EVERYTHING IN LIFE IS A CHOICE. EVERYTHING.
Yes, I’m yelling. It’s something I wish I had had yelled at me more often before I woke the fuck up a bit and started owning my shit, my happiness, my life.
We CHOOSE how our lives roll out. We CHOOSE how our days rollout. We CHOOSE how our relationships rollout. All of it. We have the choice as to whether any one given moment or interaction is good or bad.
So when you chose to attempt to hand me your bad day, you are telling me very clearly that you are not capable of handling your own shit. It has nothing to do with me. At all. It’s your day.
If I have wronged you and we need to speak it through, then let’s do that, like adults. Talk. Openly, honestly. Lets map out how we feel, own those feelings and accept that they have NOTHING to do with each other. It’s how we CHOOSE to respond to an action someone else has taken. Again, not something I have MADE happen. It’s something you CHOSE.
It’s all totally true though.
I nearly lost my mind beginning to grasp owning my shit. It was one of the most horrible things I have ever experienced. Because I had to accept and sit with ALL OF MY OWN SHIT. The stuff I had handed out so liberally to the world for years and years.
It was unbearable at points. Realizing that when I had a “why the fuck don’t the people who love me buy my stuff and support my business, can’t they SEE I’m struggling?! moment (because I had made sure I had put out enough victim vibes for them to have noticed!?) and the “I’m ALWAYS supporting them and pushing their stuff online, why don’t they do it for me?!” thoughts… Well, horrible fact.
NO ONE OWES YOU SHIT.
Nothing. Nada. Zip. Zero.
They don’t. And NOT because the world is cruel and unfair. But because YOU need to sort YOU.
Fuck me. The amount of time I lost my shit trying to grapple with the sheer horror of not being able to ladle my crap onto someone else, or just the world in general (thanks Facebook) was beyond measure.
Until one day, it just started to make sense. My shit is mine. My shit is mine. MY SHIT IS MINE.
Every decision I have made to date has brought me to where I am. The good ones, the not so awesome ones, the downright piss poor ones. I’m here because of me.
Yes, shit stuff has happened. Really shit stuff. And it hurt, like fuck. But what happened after, is ALL ON ME.
Nothing anyone has taught me, by the way I have interacted with them can make me less me. Sometimes, it has caused me to doubt myself to the point where my life has veered off course yes. But that was MY decision. Despite how much I wanted to blame them for it. Mine.

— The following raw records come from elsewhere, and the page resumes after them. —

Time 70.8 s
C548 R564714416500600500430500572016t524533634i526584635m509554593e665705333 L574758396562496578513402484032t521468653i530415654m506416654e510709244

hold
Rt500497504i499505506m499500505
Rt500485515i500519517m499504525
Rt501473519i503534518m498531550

Their actions were theirs. Yes, they affected me in unpleasant ways. Yes, it changed the course of my life. But that was because of me. Not them.
Fight or flight…not a great place to think. It’s all action. Many people function from this space. Many have to. But in the same breath, many don’t and still choose to. It becomes a way of life, and we find a way to validate keeping ourselves in a state of perpetual panic. We invite the chaos in because it’s the perfect distraction.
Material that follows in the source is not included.